2. Create an incident command centre. There should be regularly scheduled meetings with clear roles and responsibilities. The centre’s function is to have a clear response system in place for quick decision-making and information dissemination.

3. Training and retraining will be needed on how to manage the pandemic. This includes how to avoid contact with droplets from other people; customer service, even in the face of non-compliance with safety protocols; cleaning techniques etc.

4. Cleaning protocols. Following the protocol set out by the Ministry of Health and Wellness should be seen as a minimum standard, and opportunities should be sought to exceed them. This is also an opportunity to make cleanliness part of the business identity.

5. Invest in technology. Commerce is now done primarily to achieve low contact or no contact. This requires investment in technology.

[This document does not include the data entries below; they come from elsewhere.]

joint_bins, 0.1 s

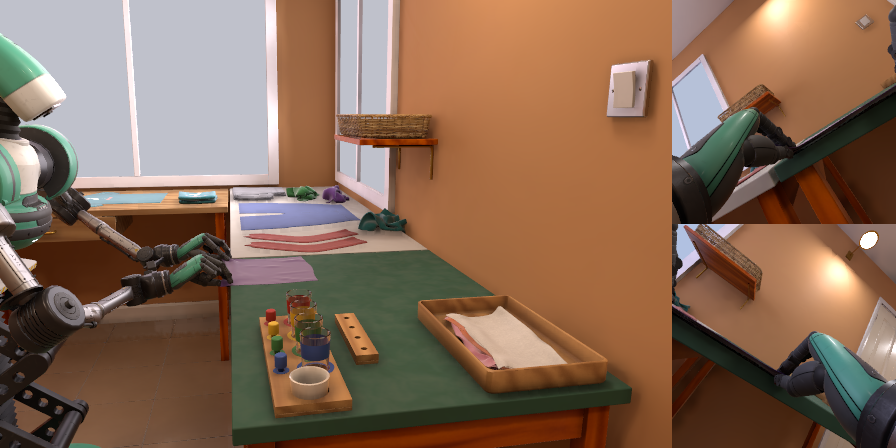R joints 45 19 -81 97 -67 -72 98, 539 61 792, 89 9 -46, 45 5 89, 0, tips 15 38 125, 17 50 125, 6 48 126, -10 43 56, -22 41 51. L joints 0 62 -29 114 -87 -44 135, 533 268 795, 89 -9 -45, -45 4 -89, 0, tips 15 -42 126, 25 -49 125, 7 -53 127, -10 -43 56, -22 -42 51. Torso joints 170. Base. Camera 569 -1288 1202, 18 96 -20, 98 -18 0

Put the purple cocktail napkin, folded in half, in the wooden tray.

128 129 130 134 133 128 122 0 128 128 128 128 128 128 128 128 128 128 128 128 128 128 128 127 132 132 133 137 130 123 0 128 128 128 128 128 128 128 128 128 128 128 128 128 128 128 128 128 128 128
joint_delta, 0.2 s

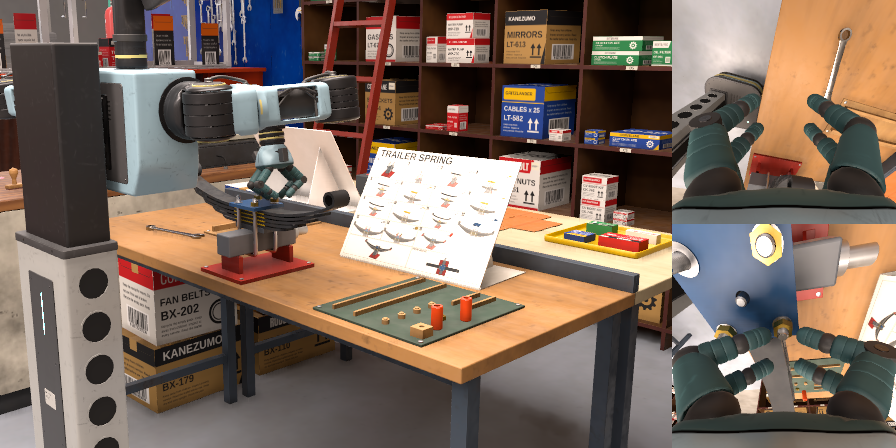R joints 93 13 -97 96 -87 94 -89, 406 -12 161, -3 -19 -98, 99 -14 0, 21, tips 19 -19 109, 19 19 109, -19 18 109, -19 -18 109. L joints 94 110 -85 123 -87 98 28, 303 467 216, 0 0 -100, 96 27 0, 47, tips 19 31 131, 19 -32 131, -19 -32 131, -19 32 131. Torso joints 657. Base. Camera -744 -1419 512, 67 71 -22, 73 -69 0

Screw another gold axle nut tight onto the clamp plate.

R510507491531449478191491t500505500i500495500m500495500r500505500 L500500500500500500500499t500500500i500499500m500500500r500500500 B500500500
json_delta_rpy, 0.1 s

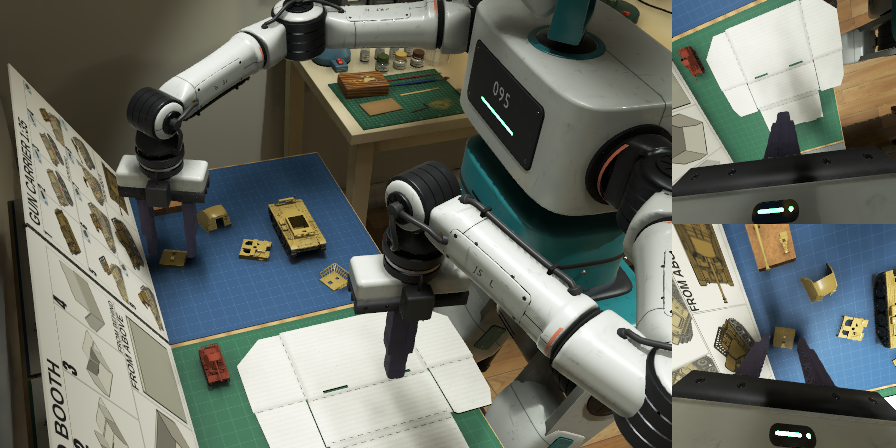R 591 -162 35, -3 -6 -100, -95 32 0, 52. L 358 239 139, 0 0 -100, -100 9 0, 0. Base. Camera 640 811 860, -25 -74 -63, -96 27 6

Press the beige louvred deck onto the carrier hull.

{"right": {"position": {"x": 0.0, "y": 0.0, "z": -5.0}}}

6. Continue physical distancing. This is a critical containment measure in the pandemic. Have clear markers between workstations, in waiting areas, and at the points of sale or service.

7. Investigate the science of air filtration and aerosol transmission. Update and upgrade air-conditioning systems with a focus on air filtration.

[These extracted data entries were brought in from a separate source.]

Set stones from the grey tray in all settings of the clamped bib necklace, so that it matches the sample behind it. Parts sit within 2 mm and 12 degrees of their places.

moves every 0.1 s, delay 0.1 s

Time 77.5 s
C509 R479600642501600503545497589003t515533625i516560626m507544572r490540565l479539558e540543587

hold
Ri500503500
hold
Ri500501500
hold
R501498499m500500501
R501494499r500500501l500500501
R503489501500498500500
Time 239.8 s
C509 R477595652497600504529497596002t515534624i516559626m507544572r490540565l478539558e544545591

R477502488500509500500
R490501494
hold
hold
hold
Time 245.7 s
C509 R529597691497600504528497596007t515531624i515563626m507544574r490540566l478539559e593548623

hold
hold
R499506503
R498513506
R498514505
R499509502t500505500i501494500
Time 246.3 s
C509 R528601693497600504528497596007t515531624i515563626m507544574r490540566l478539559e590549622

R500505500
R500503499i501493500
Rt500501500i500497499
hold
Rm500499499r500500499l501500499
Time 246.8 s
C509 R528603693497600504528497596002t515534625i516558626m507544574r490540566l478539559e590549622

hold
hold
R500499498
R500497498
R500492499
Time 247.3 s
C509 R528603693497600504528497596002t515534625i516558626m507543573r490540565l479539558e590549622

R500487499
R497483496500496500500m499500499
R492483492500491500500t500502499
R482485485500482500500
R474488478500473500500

8. Understand and track recommendations as they develop. Keeping abreast of developments associated with testing and treatment. This is important for business planning.

9. Communicate your commitment to a safe environment for customers and staff alike, and live up to those promises. The hotels and restaurants that deliver on safety will differentiate themselves quickly.

10. Finally, collaborate. This is my addition and I believe it is a fitting conclusion. In order to live with COVID-19 and shift to being safety businesses, we must remember the words of poet John Donne, that “ No man is an island entire of itself; every man is a piece of the continent, a part of the main.”

Ainsley Brown is senior director – regulations, policy, monitoring and enforcement at the Special Economic Zone Authority, and is an adjunct lecturer in logistics at the Mona School of Business and Management.